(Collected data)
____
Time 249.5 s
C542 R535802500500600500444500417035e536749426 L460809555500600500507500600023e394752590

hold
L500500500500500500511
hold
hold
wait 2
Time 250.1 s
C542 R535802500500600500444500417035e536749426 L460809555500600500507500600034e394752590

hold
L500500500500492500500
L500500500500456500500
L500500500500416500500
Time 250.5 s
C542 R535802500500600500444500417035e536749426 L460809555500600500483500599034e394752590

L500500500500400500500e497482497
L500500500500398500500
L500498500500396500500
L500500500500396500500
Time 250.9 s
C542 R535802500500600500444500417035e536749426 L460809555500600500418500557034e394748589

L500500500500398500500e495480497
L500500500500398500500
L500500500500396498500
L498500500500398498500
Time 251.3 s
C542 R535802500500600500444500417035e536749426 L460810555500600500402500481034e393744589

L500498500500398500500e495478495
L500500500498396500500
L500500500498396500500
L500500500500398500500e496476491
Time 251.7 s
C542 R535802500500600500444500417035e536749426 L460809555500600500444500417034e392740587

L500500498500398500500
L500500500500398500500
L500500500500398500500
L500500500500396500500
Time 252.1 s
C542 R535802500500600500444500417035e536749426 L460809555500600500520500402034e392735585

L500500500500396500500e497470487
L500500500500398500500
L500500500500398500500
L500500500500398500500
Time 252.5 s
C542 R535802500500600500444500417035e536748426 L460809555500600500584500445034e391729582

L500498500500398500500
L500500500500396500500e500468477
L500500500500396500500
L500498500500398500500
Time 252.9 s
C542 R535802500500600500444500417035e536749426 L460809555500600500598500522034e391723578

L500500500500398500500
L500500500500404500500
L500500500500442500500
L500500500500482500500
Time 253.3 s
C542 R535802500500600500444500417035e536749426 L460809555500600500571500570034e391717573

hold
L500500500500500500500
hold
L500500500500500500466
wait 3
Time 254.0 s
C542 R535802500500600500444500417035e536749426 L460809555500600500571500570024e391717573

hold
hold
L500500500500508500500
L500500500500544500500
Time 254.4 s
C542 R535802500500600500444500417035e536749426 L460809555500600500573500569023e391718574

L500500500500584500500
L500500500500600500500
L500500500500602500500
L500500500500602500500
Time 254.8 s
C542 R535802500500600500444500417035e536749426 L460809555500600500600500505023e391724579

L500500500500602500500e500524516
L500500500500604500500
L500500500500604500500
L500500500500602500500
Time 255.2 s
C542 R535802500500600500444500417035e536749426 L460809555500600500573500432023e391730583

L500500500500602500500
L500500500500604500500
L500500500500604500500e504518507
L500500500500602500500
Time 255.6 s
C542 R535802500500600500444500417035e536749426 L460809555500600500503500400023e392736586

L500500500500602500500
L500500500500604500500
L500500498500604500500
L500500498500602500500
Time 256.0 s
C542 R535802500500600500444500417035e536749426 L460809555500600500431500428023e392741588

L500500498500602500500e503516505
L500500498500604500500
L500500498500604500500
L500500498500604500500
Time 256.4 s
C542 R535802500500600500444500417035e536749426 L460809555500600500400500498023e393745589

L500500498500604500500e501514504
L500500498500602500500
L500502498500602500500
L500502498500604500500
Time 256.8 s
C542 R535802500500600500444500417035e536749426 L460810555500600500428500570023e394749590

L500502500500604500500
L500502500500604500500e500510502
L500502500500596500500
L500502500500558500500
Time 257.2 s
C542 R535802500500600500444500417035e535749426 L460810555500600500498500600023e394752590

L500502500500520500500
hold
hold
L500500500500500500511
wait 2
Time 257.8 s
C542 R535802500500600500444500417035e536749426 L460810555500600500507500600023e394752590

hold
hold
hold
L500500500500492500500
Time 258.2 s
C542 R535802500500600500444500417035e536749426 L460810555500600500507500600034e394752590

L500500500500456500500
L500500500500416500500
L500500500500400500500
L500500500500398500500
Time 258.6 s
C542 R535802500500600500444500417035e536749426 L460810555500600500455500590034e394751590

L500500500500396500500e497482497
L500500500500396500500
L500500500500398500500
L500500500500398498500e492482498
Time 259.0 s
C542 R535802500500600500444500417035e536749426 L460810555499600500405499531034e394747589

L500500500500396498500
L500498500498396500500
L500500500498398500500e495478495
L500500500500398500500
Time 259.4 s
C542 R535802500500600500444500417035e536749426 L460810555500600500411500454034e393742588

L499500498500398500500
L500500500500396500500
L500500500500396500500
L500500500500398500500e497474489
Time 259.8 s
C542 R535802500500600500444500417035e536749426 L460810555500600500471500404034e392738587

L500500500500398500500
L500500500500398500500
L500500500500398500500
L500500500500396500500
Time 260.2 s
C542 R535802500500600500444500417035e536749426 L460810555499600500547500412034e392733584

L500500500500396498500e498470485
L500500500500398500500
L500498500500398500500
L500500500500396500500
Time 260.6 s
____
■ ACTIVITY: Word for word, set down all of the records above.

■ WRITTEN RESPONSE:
Time 249.5 s
C542 R535802500500600500444500417035e536749426 L460809555500600500507500600023e394752590

hold
L500500500500500500511
hold
hold
wait 2
Time 250.1 s
C542 R535802500500600500444500417035e536749426 L460809555500600500507500600034e394752590

hold
L500500500500492500500
L500500500500456500500
L500500500500416500500
Time 250.5 s
C542 R535802500500600500444500417035e536749426 L460809555500600500483500599034e394752590

L500500500500400500500e497482497
L500500500500398500500
L500498500500396500500
L500500500500396500500
Time 250.9 s
C542 R535802500500600500444500417035e536749426 L460809555500600500418500557034e394748589

L500500500500398500500e495480497
L500500500500398500500
L500500500500396498500
L498500500500398498500
Time 251.3 s
C542 R535802500500600500444500417035e536749426 L460810555500600500402500481034e393744589

L500498500500398500500e495478495
L500500500498396500500
L500500500498396500500
L500500500500398500500e496476491
Time 251.7 s
C542 R535802500500600500444500417035e536749426 L460809555500600500444500417034e392740587

L500500498500398500500
L500500500500398500500
L500500500500398500500
L500500500500396500500
Time 252.1 s
C542 R535802500500600500444500417035e536749426 L460809555500600500520500402034e392735585

L500500500500396500500e497470487
L500500500500398500500
L500500500500398500500
L500500500500398500500
Time 252.5 s
C542 R535802500500600500444500417035e536748426 L460809555500600500584500445034e391729582

L500498500500398500500
L500500500500396500500e500468477
L500500500500396500500
L500498500500398500500
Time 252.9 s
C542 R535802500500600500444500417035e536749426 L460809555500600500598500522034e391723578

L500500500500398500500
L500500500500404500500
L500500500500442500500
L500500500500482500500
Time 253.3 s
C542 R535802500500600500444500417035e536749426 L460809555500600500571500570034e391717573

hold
L500500500500500500500
hold
L500500500500500500466
wait 3
Time 254.0 s
C542 R535802500500600500444500417035e536749426 L460809555500600500571500570024e391717573

hold
hold
L500500500500508500500
L500500500500544500500
Time 254.4 s
C542 R535802500500600500444500417035e536749426 L460809555500600500573500569023e391718574

L500500500500584500500
L500500500500600500500
L500500500500602500500
L500500500500602500500
Time 254.8 s
C542 R535802500500600500444500417035e536749426 L460809555500600500600500505023e391724579

L500500500500602500500e500524516
L500500500500604500500
L500500500500604500500
L500500500500602500500
Time 255.2 s
C542 R535802500500600500444500417035e536749426 L460809555500600500573500432023e391730583

L500500500500602500500
L500500500500604500500
L500500500500604500500e504518507
L500500500500602500500
Time 255.6 s
C542 R535802500500600500444500417035e536749426 L460809555500600500503500400023e392736586

L500500500500602500500
L500500500500604500500
L500500498500604500500
L500500498500602500500
Time 256.0 s
C542 R535802500500600500444500417035e536749426 L460809555500600500431500428023e392741588

L500500498500602500500e503516505
L500500498500604500500
L500500498500604500500
L500500498500604500500
Time 256.4 s
C542 R535802500500600500444500417035e536749426 L460809555500600500400500498023e393745589

L500500498500604500500e501514504
L500500498500602500500
L500502498500602500500
L500502498500604500500
Time 256.8 s
C542 R535802500500600500444500417035e536749426 L460810555500600500428500570023e394749590

L500502500500604500500
L500502500500604500500e500510502
L500502500500596500500
L500502500500558500500
Time 257.2 s
C542 R535802500500600500444500417035e535749426 L460810555500600500498500600023e394752590

L500502500500520500500
hold
hold
L500500500500500500511
wait 2
Time 257.8 s
C542 R535802500500600500444500417035e536749426 L460810555500600500507500600023e394752590

hold
hold
hold
L500500500500492500500
Time 258.2 s
C542 R535802500500600500444500417035e536749426 L460810555500600500507500600034e394752590

L500500500500456500500
L500500500500416500500
L500500500500400500500
L500500500500398500500
Time 258.6 s
C542 R535802500500600500444500417035e536749426 L460810555500600500455500590034e394751590

L500500500500396500500e497482497
L500500500500396500500
L500500500500398500500
L500500500500398498500e492482498
Time 259.0 s
C542 R535802500500600500444500417035e536749426 L460810555499600500405499531034e394747589

L500500500500396498500
L500498500498396500500
L500500500498398500500e495478495
L500500500500398500500
Time 259.4 s
C542 R535802500500600500444500417035e536749426 L460810555500600500411500454034e393742588

L499500498500398500500
L500500500500396500500
L500500500500396500500
L500500500500398500500e497474489
Time 259.8 s
C542 R535802500500600500444500417035e536749426 L460810555500600500471500404034e392738587

L500500500500398500500
L500500500500398500500
L500500500500398500500
L500500500500396500500
Time 260.2 s
C542 R535802500500600500444500417035e536749426 L460810555499600500547500412034e392733584

L500500500500396498500e498470485
L500500500500398500500
L500498500500398500500
L500500500500396500500
Time 260.6 s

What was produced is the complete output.